The Ghats of Varanasi
One of the prime attractions of this ancient living city is undoubtedly the ghats or ceremonial stairs along the west banks of the Ganges which offers a breathtaking experience. Here, you come face to face with the physical, metaphysical and supernatural. There are about 81 such ghats, huge rectangular stairs that lead to the river. To truly enjoy and experience the beauty, rich customs, traditions and mysticism of this holy city, take a leisurely stroll, mingle with the local or better yet, take a slow boat ride on the Ganges. Some of the popular ghats are:

DASASWAMEDH GHAT is one of the oldest and the main bathing ghat which attracts thousands of pilgrims, salvation seekers and tourists.

MANIKARNIKA GHAT or “jewelled earring” is one of the oldest and perhaps the most sacred ghat.
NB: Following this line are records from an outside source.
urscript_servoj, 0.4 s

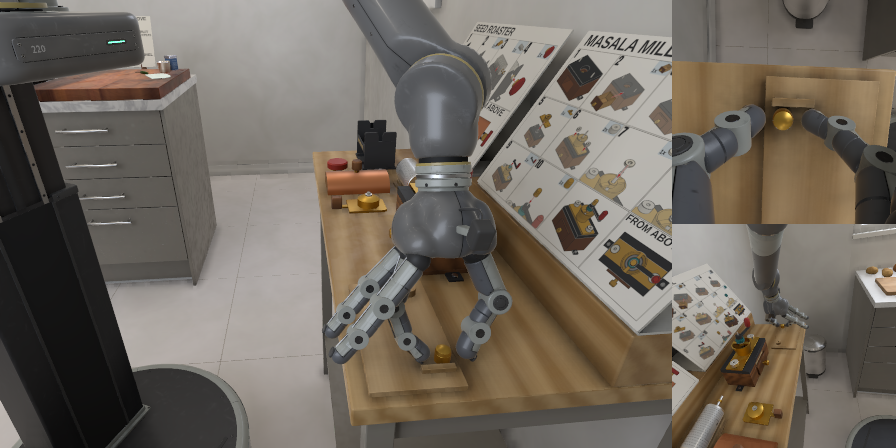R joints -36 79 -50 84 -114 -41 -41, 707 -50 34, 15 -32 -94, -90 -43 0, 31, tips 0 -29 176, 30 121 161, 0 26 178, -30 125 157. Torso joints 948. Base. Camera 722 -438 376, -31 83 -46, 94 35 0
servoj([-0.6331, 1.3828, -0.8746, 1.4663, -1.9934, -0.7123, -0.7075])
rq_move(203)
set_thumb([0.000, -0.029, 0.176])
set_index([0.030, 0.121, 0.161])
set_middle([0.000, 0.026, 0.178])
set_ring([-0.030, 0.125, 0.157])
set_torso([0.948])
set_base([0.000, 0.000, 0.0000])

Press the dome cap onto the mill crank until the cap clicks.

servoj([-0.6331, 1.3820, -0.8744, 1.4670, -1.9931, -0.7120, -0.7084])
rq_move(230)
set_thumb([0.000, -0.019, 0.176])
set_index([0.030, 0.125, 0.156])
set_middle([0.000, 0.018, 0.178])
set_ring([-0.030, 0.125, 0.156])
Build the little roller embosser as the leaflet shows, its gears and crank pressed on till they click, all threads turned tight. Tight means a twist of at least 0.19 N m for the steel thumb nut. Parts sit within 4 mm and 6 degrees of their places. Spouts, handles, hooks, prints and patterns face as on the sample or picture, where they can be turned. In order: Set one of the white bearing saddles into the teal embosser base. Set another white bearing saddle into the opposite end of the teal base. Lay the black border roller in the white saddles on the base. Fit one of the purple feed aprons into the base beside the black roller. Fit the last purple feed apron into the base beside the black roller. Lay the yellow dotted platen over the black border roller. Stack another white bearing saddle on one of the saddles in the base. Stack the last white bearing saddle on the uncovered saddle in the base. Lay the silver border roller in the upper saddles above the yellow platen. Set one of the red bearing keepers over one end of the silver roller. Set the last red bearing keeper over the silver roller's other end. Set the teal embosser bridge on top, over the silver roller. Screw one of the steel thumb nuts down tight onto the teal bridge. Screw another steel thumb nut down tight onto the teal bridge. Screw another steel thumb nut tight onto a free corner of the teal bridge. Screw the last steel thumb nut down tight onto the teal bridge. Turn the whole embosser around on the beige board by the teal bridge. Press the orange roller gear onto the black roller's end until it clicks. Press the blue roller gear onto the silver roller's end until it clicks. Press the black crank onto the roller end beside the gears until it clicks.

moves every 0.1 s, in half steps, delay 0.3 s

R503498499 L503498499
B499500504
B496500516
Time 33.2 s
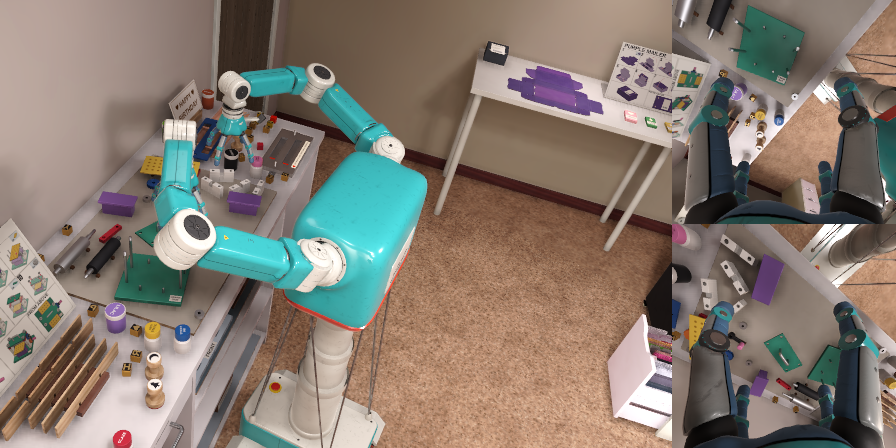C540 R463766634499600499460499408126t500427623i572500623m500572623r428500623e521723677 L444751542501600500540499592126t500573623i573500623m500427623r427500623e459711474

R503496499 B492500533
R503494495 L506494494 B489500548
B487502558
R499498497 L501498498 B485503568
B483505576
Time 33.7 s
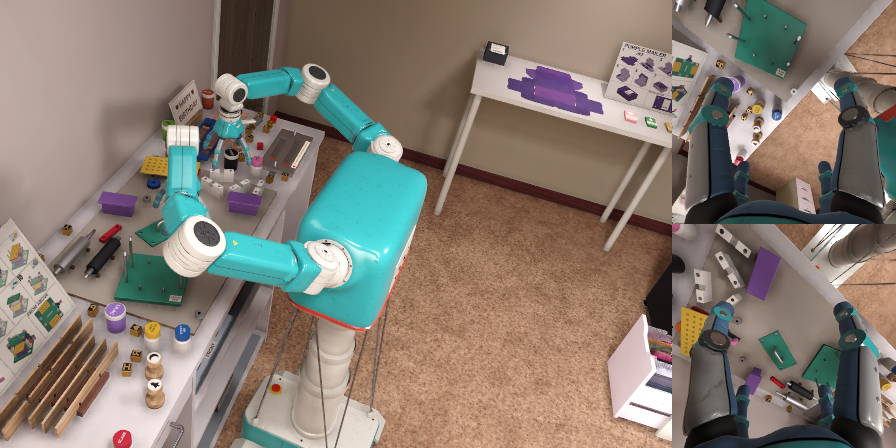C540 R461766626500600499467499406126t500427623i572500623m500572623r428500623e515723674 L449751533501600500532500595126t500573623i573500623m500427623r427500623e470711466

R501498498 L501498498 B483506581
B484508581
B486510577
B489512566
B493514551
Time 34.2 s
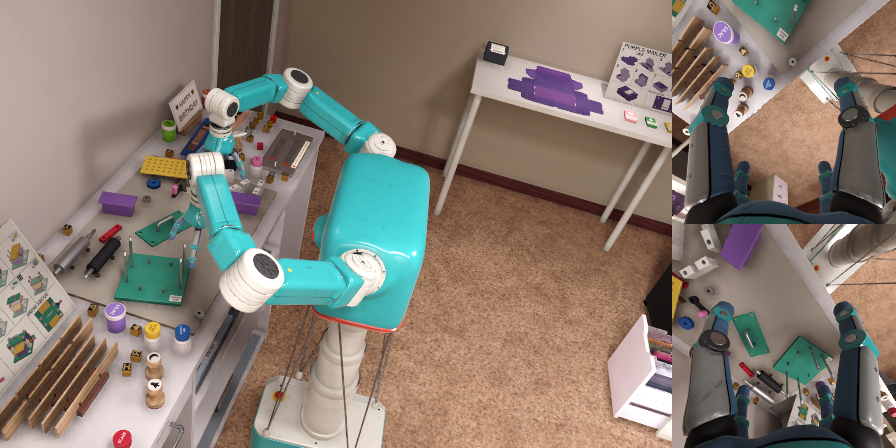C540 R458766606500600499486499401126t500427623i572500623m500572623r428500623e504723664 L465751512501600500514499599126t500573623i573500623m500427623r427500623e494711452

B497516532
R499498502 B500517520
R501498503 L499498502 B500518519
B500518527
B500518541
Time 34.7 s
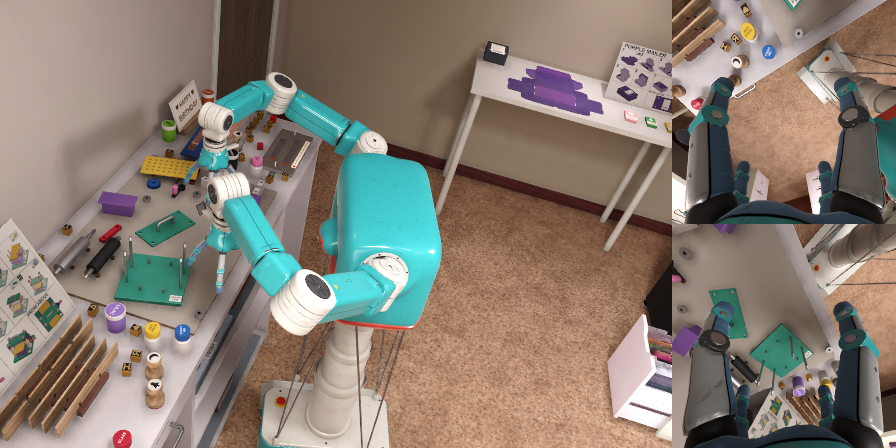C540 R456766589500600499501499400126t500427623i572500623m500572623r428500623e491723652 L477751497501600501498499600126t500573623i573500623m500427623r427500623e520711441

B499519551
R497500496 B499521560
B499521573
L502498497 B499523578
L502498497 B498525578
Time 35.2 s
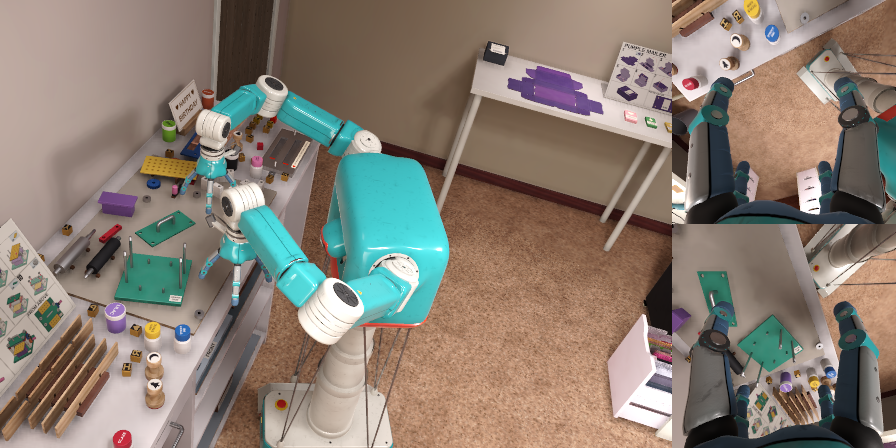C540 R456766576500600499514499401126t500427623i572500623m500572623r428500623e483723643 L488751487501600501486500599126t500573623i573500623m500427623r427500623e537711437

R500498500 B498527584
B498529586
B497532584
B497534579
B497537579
This is a cremation area where the mortal remains are “entrusted” to the flames, followed by prayers for the soul to rest in eternal peace. Hindus believe that anyone cremated here will attain moksha or salvation.

ASSI GHAT is where pilgrims bathe before paying homage to Lord Shiva, who takes the form of a huge lingam situated under a peepal tree.

TULSI GHAT is named in honour of Tulsi Das, a 16th-century poet who spent many years here composing the epic Ram Charit Manas. There is a temple on this ghat dedicated to Lord Rama.

PANCH GANGA GHAT is believed to be the place where five rivers are said to meet. The Alamgir Mosque, built by Mogul ruler Aurangzeb, is located here.

MAN MANDIR GHAT, built in the 18th century by the Maharajah of Jaipur, is noted for its splendid observatory which is outfitted with a number of elaborate window casings.